The Joffre cake was conceived by Grigore Capșa, and the recipe is still a registered trademark, as it is also Casa Capșa. For more than a century, this name has passed across the seas and countries, bringing to Paris the fame of confectioners and chefs on Calea Victoriei, from the "Little Paris" - as Bucharest was called at that time. Chocolate candies from Capșa were unique in Europe and arrived in Paris, Berlin or Vienna, packed in wooden boxes. So did the other famous delicacies. Capşa has maintained its reputation: the hotel, the confectionery, the cafe and the restaurant at the intersection of Calea Victoriei and Edgar Quinet Street have overcome their time and await their visitors today, just as they welcomed them in the past.

The place destined for the tourist stop

 

But Calea Victoriei also means other famous stopping places for over a century, from Athenee Palace - Hilton or the old restaurant "Cina", to the famous "Caru 'cu Bere", to Hanu' lui Manuc. Today's tourists are still impressed by the cuisine of these places with a history in gastronomy, especially when they find out that under the present city lies, for centuries, buried into the ground, the ruins of other old inns that also attracted travelers here, especially in the area where extends the present road artery Calea Victoriei, towards the historical center of Bucharest. Traces of these vestiges can be seen today in the area of the Museum of History, and each inn was built above other hundreds of years old inns.
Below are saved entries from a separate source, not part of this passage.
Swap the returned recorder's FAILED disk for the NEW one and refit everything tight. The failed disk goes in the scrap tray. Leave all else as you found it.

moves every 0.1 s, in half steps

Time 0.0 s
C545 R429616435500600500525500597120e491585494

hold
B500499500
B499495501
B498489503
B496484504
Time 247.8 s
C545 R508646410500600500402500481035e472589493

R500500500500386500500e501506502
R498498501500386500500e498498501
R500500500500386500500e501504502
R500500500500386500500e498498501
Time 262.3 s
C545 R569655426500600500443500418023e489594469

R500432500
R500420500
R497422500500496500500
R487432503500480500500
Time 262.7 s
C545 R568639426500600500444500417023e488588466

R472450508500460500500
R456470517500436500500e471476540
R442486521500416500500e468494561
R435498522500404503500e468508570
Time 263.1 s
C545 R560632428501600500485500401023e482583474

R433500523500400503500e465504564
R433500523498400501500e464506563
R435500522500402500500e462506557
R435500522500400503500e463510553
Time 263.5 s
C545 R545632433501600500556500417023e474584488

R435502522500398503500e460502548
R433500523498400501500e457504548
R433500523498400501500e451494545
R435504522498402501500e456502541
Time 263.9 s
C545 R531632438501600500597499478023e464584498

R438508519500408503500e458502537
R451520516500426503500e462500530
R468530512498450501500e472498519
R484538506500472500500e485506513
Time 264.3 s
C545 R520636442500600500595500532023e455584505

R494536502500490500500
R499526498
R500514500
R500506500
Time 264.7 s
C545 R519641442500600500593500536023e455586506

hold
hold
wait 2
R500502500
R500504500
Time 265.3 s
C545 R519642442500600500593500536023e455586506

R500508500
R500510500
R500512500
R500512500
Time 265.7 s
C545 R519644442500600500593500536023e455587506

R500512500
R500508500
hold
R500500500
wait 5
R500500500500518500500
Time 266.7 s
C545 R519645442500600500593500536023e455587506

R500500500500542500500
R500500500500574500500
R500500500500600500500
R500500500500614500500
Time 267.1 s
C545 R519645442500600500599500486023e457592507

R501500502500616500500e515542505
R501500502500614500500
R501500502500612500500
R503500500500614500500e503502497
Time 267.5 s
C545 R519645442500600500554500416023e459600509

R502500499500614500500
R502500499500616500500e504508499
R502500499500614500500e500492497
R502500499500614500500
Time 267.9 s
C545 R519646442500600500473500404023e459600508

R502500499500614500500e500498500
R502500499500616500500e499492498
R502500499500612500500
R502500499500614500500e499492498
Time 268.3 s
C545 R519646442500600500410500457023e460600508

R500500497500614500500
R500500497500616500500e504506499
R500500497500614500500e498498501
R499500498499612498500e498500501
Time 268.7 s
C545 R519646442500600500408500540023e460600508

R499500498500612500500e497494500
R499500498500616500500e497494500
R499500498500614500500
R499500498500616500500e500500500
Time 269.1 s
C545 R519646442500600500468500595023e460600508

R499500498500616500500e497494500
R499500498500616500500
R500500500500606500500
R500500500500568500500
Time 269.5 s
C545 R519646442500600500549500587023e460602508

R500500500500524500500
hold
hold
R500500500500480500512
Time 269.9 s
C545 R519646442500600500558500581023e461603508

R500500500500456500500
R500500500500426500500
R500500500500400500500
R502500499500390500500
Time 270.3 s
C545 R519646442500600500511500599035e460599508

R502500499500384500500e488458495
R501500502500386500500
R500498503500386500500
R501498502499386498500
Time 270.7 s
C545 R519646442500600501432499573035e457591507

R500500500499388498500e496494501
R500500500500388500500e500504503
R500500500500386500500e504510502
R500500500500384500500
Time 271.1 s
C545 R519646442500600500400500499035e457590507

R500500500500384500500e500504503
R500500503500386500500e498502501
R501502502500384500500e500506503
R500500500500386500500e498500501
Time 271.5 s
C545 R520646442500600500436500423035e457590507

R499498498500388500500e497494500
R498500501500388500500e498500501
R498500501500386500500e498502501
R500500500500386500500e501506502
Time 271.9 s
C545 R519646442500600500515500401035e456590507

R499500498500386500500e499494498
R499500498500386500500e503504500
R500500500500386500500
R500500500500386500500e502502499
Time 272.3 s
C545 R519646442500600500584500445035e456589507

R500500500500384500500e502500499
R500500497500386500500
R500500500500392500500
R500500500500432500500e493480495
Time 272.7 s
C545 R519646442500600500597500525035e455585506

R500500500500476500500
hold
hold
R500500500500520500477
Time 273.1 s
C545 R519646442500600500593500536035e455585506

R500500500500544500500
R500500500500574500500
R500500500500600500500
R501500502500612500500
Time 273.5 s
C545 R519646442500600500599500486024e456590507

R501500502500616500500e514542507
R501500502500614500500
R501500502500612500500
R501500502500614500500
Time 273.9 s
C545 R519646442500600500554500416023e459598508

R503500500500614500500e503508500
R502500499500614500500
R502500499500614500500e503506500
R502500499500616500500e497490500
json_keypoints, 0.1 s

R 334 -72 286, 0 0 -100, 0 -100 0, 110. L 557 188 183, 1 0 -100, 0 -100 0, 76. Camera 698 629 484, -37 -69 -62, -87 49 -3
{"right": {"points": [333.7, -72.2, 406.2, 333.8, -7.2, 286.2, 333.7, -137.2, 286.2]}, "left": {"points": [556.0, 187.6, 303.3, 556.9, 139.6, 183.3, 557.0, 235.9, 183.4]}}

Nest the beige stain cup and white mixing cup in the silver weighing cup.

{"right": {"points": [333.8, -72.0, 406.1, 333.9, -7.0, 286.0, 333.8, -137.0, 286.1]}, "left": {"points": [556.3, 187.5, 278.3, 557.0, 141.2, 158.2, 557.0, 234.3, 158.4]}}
Caru 'with beer  Archive DC News

Today, Calea Victoriei remains the main place where the best restaurants, confectioneries and cafes in Bucharest are concentrated, as it was over a century ago. To the already famous ones have been added others, especially the restaurants of the luxury hotels in this area, which keep up with all the news in the gastronomic field. Novotel or Radisson Blu (formerly Bucharest Hotel) are also looking for their chefs today. But even smaller restaurants, such as Bistro Ateneu or La Mama, are already beginning to write the contemporary history of Romanian and international cuisine in the area drawn on the culinary map of Calea Victoriei.